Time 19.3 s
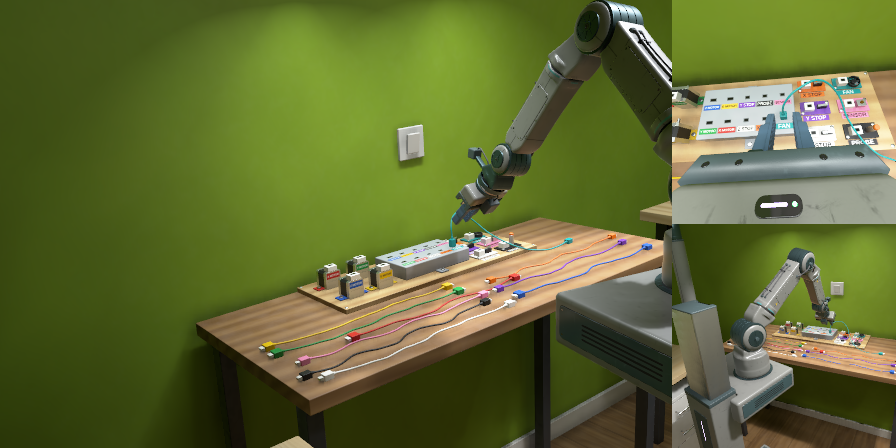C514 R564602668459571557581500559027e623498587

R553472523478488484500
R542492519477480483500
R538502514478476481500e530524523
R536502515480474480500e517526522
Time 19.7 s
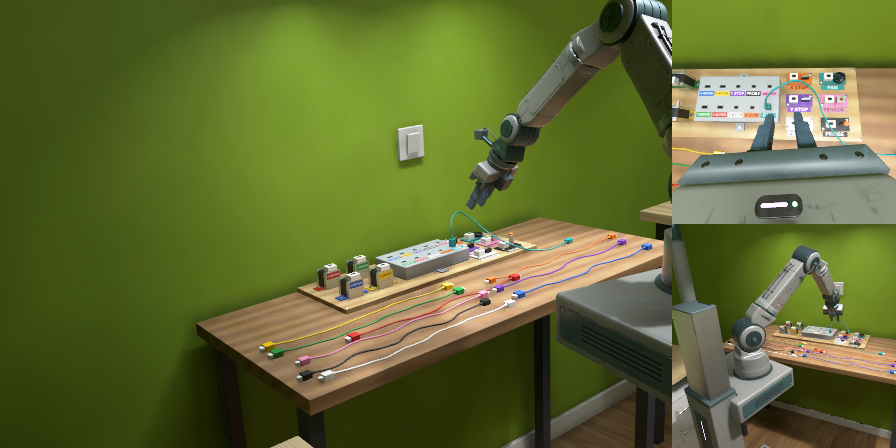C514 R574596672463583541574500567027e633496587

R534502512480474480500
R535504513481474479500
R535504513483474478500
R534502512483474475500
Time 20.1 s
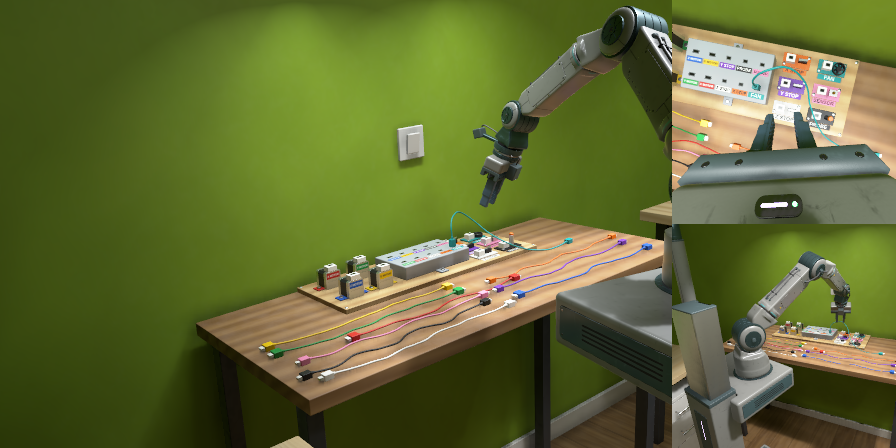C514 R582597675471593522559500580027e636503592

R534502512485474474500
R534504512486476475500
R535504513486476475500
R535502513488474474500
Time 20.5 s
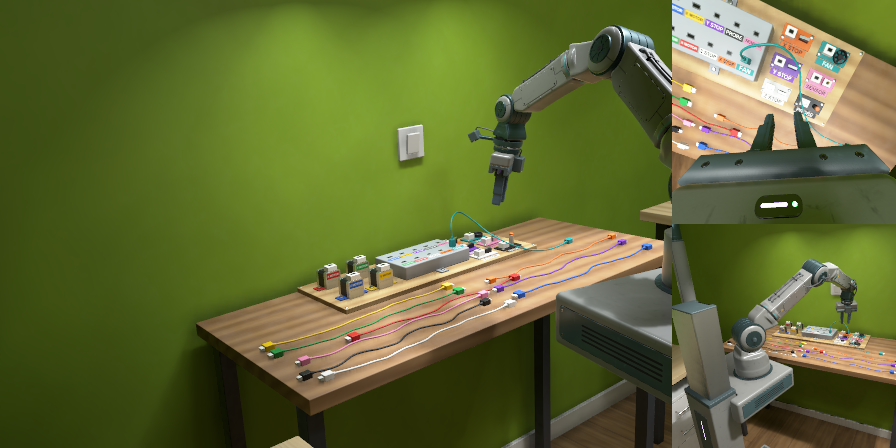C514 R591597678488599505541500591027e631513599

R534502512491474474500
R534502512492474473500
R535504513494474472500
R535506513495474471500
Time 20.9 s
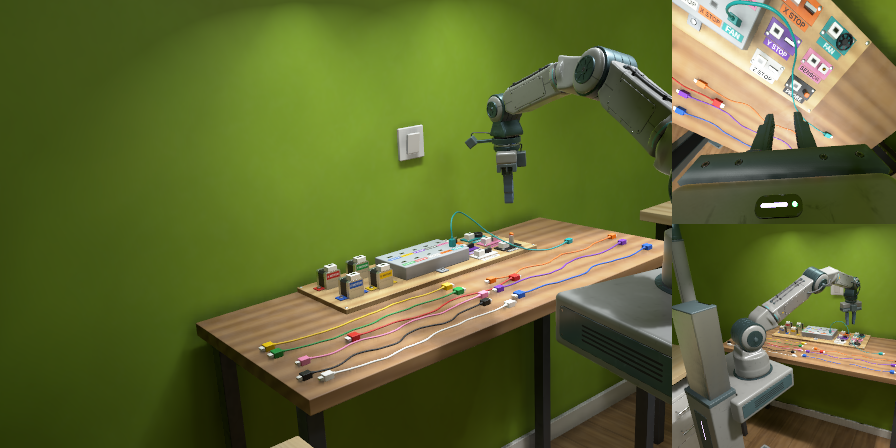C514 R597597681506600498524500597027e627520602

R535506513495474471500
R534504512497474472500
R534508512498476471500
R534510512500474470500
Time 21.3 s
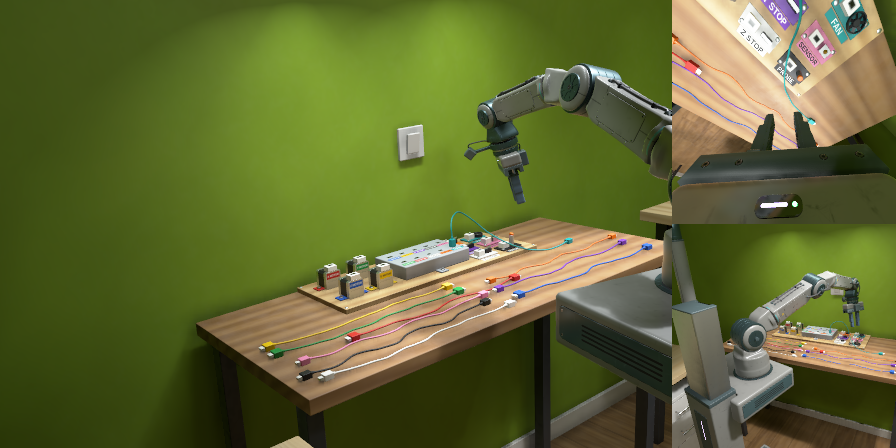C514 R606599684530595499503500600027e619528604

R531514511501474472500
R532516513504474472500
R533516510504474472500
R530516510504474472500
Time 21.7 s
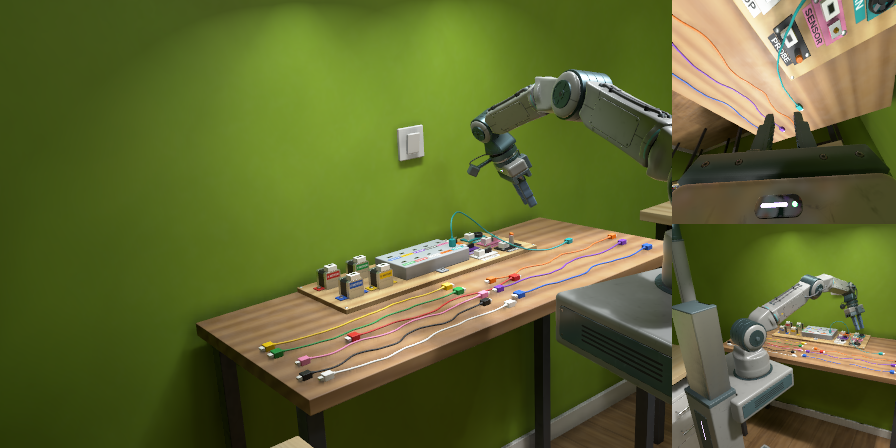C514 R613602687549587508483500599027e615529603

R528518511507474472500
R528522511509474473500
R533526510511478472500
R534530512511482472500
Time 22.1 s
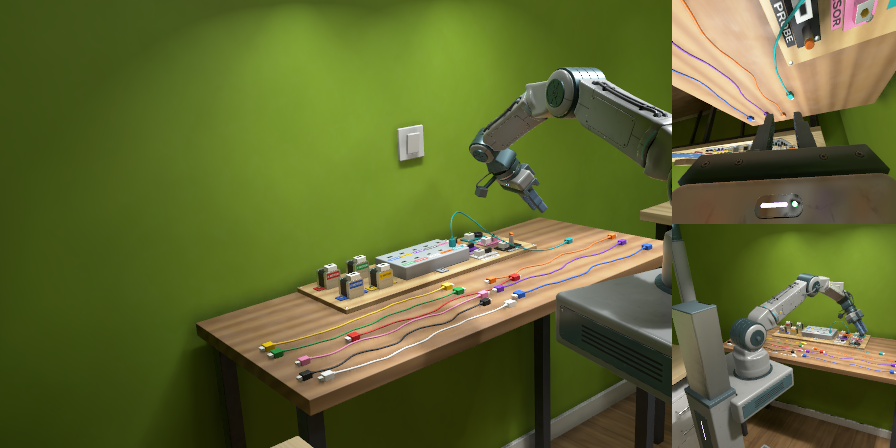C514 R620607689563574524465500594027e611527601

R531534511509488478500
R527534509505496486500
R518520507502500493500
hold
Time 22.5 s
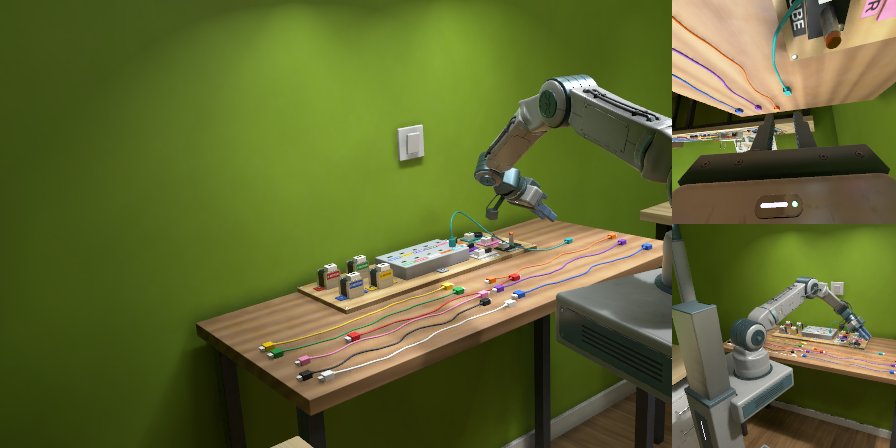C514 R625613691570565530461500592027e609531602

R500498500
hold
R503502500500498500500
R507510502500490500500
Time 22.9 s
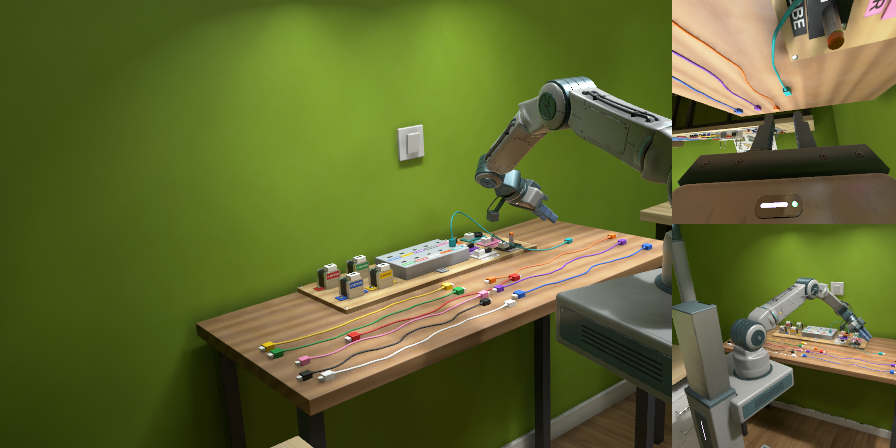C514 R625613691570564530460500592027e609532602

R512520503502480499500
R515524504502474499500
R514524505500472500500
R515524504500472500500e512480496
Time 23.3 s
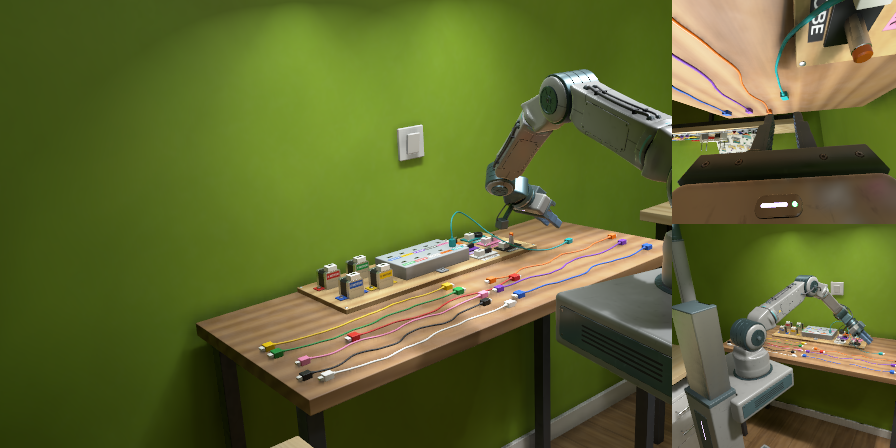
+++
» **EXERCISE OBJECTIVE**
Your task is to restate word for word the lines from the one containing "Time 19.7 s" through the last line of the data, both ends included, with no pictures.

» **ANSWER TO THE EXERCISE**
Time 19.7 s
C514 R574596672463583541574500567027e633496587

R534502512480474480500
R535504513481474479500
R535504513483474478500
R534502512483474475500
Time 20.1 s
C514 R582597675471593522559500580027e636503592

R534502512485474474500
R534504512486476475500
R535504513486476475500
R535502513488474474500
Time 20.5 s
C514 R591597678488599505541500591027e631513599

R534502512491474474500
R534502512492474473500
R535504513494474472500
R535506513495474471500
Time 20.9 s
C514 R597597681506600498524500597027e627520602

R535506513495474471500
R534504512497474472500
R534508512498476471500
R534510512500474470500
Time 21.3 s
C514 R606599684530595499503500600027e619528604

R531514511501474472500
R532516513504474472500
R533516510504474472500
R530516510504474472500
Time 21.7 s
C514 R613602687549587508483500599027e615529603

R528518511507474472500
R528522511509474473500
R533526510511478472500
R534530512511482472500
Time 22.1 s
C514 R620607689563574524465500594027e611527601

R531534511509488478500
R527534509505496486500
R518520507502500493500
hold
Time 22.5 s
C514 R625613691570565530461500592027e609531602

R500498500
hold
R503502500500498500500
R507510502500490500500
Time 22.9 s
C514 R625613691570564530460500592027e609532602

R512520503502480499500
R515524504502474499500
R514524505500472500500
R515524504500472500500e512480496
Time 23.3 s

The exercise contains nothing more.